DiG-IN: Diffusion Guidance for Investigating Networks -- Uncovering Classifier Differences Neuron Visualisations and Visual Counterfactual Explanations
Maximilian Augustin, Yannic Neuhaus, Matthias Hein
TL;DR
DiG-IN addresses core reliability and interpretability challenges of image classifiers by offering a training-free diffusion-guided framework that optimizes latent diffusion inputs to produce realistic images for analysis. It unifies three analysis tasks—classifier disagreement, universal visual counterfactual explanations, and neuron activation visualizations—within a plug-and-play approach that works with any classifier and dataset.
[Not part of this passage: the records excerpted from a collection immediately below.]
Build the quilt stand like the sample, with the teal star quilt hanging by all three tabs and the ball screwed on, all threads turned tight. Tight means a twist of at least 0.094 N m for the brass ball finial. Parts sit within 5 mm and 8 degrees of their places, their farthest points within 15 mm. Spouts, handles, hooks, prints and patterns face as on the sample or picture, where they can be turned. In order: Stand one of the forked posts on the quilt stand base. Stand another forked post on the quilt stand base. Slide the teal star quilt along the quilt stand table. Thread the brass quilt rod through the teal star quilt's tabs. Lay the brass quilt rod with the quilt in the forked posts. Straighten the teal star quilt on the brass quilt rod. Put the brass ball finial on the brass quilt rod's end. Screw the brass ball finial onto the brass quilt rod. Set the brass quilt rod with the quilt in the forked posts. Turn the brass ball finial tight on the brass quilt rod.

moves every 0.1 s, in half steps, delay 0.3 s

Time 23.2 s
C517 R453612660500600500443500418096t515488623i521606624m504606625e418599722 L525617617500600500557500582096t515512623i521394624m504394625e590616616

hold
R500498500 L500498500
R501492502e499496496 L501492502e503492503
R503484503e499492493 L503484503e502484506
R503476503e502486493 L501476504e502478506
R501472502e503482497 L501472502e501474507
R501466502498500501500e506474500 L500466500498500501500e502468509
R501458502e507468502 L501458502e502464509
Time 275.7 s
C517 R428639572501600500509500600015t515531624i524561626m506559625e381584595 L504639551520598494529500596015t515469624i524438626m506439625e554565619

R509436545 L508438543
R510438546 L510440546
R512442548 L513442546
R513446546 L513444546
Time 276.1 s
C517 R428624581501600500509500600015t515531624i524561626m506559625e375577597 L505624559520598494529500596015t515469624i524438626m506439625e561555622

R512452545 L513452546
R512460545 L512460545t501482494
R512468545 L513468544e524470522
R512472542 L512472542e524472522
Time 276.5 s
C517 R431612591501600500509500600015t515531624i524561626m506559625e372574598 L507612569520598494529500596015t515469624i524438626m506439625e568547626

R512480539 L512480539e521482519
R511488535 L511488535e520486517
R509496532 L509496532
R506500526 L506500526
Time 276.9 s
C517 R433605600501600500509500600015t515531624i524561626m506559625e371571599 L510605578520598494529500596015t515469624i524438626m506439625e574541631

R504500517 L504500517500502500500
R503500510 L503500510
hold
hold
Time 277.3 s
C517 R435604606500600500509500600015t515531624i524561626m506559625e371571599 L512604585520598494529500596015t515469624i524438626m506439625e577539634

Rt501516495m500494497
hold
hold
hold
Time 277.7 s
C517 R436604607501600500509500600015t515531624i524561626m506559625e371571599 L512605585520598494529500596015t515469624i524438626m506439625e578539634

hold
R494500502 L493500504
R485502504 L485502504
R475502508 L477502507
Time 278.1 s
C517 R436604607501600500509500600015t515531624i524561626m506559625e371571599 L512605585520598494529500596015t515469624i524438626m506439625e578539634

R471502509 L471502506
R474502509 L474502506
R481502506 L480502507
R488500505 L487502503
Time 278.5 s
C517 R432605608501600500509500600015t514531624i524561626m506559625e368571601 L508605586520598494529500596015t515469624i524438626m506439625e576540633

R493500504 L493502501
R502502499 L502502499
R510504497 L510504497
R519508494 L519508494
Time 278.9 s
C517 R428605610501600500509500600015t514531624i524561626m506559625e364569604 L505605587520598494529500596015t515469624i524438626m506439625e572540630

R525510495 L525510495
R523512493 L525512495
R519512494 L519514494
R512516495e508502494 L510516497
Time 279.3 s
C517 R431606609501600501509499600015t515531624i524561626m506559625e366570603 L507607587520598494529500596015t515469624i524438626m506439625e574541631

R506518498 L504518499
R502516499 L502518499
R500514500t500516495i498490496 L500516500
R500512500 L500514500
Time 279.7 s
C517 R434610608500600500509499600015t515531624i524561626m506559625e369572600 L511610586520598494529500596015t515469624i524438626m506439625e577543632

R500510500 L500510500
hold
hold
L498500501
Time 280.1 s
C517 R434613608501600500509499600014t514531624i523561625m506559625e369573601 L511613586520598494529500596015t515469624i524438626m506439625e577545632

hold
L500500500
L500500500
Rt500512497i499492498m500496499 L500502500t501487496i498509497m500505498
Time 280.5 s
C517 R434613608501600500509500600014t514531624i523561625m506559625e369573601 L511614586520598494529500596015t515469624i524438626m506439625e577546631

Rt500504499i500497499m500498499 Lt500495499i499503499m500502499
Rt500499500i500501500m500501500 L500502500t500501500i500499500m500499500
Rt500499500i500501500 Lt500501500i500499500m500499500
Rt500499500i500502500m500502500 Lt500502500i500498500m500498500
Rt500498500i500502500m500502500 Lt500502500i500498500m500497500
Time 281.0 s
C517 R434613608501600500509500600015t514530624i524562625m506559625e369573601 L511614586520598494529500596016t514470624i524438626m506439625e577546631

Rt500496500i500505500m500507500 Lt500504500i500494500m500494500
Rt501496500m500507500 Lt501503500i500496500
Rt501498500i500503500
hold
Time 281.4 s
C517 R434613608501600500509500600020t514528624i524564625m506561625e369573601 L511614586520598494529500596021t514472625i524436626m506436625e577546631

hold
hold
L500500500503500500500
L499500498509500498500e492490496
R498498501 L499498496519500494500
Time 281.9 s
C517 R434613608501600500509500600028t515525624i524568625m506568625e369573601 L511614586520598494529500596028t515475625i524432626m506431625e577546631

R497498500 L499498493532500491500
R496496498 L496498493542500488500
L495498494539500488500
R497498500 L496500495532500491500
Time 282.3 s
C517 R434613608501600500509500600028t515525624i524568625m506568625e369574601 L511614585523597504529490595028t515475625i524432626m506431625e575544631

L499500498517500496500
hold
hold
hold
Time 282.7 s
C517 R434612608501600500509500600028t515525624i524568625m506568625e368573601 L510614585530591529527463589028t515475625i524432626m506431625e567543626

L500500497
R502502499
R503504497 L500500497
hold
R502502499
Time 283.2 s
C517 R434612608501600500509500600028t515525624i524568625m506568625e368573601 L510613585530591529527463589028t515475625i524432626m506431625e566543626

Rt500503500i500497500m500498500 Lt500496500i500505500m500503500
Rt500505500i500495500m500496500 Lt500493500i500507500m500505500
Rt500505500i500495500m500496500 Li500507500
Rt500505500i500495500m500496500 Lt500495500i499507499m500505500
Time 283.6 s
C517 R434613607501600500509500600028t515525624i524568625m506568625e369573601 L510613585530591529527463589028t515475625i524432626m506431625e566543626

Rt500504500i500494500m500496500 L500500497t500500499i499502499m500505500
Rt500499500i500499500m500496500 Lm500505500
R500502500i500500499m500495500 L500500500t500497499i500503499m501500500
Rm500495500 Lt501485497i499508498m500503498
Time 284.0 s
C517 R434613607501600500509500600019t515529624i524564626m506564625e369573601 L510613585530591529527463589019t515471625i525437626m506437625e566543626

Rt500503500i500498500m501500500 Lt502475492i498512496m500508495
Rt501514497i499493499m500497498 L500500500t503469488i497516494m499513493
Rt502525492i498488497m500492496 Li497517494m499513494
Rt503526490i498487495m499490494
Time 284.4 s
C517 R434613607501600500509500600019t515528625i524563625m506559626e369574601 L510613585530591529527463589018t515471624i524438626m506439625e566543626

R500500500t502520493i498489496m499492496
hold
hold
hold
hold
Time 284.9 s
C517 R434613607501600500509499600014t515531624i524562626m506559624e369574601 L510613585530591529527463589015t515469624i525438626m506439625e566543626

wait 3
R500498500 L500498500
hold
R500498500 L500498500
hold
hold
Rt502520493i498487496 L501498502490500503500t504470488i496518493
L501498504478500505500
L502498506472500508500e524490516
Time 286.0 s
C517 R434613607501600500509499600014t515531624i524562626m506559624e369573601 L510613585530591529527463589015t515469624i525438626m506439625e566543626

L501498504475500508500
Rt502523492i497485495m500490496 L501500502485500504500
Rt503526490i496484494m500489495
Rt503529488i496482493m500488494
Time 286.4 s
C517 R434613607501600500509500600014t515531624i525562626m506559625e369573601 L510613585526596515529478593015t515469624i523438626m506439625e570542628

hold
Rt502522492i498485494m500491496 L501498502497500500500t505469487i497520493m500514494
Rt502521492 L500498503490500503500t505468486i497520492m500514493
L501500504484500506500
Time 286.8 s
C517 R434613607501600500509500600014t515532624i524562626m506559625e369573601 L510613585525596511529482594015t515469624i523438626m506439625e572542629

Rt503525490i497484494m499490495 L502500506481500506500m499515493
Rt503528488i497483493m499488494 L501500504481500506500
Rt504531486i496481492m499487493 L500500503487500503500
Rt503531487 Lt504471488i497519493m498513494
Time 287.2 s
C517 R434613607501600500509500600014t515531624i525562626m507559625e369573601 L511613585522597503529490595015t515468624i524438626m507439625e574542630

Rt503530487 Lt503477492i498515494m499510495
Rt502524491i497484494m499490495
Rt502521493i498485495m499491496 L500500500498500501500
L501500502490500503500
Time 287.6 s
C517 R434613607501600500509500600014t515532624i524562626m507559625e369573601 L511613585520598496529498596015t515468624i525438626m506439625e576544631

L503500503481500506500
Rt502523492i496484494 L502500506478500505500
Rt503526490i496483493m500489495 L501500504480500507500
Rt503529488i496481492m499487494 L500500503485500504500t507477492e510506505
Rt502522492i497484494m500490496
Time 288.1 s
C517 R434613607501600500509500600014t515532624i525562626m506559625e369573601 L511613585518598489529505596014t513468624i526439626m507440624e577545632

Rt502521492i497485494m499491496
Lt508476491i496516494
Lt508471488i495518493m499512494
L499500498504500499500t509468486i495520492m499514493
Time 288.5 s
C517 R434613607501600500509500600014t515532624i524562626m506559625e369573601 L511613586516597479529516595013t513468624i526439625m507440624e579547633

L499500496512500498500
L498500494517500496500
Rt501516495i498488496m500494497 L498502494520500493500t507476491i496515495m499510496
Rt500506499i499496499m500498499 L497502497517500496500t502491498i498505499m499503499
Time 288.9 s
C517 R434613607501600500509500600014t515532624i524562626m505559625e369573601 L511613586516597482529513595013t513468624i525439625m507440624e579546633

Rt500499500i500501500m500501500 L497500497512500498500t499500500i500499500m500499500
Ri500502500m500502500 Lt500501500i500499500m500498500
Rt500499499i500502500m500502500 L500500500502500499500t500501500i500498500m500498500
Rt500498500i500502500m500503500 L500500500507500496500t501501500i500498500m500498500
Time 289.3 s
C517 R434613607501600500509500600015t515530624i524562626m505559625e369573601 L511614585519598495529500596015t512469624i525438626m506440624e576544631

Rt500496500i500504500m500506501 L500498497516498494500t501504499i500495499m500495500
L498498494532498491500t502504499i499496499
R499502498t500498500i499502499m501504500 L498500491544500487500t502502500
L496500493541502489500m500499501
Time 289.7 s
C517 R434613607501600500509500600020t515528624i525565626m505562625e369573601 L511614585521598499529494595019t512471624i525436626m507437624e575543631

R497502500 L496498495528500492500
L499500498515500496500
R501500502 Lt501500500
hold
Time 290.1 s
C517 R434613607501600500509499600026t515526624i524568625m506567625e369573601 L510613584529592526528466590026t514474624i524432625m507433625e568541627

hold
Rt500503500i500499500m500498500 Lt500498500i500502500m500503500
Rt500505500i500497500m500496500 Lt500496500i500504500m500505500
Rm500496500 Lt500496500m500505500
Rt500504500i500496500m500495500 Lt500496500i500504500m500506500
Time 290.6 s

The method shows that diffusion-guided VCEs can outperform prior approaches in realism and semantic fidelity, reveals biases such as shape bias and zero-shot CLIP errors, and provides quantitative tools to distinguish core versus spurious neuron features. Collectively, DiG-IN provides a practical, scalable toolkit for debugging and validating vision models in safety-critical or real-world settings.
Abstract
While deep learning has led to huge progress in complex image classification tasks like ImageNet, unexpected failure modes, e.g. via spurious features, call into question how reliably these classifiers work in the wild. Furthermore, for safety-critical tasks the black-box nature of their decisions is problematic, and explanations or at least methods which make decisions plausible are needed urgently. In this paper, we address these problems by generating images that optimize a classifier-derived objective using a framework for guided image generation. We analyze the decisions of image classifiers by visual counterfactual explanations (VCEs), detection of systematic mistakes by analyzing images where classifiers maximally disagree, and visualization of neurons and spurious features. In this way, we validate existing observations, e.g. the shape bias of adversarially robust models, as well as novel failure modes, e.g. systematic errors of zero-shot CLIP classifiers. Moreover, our VCEs outperform previous work while being more versatile.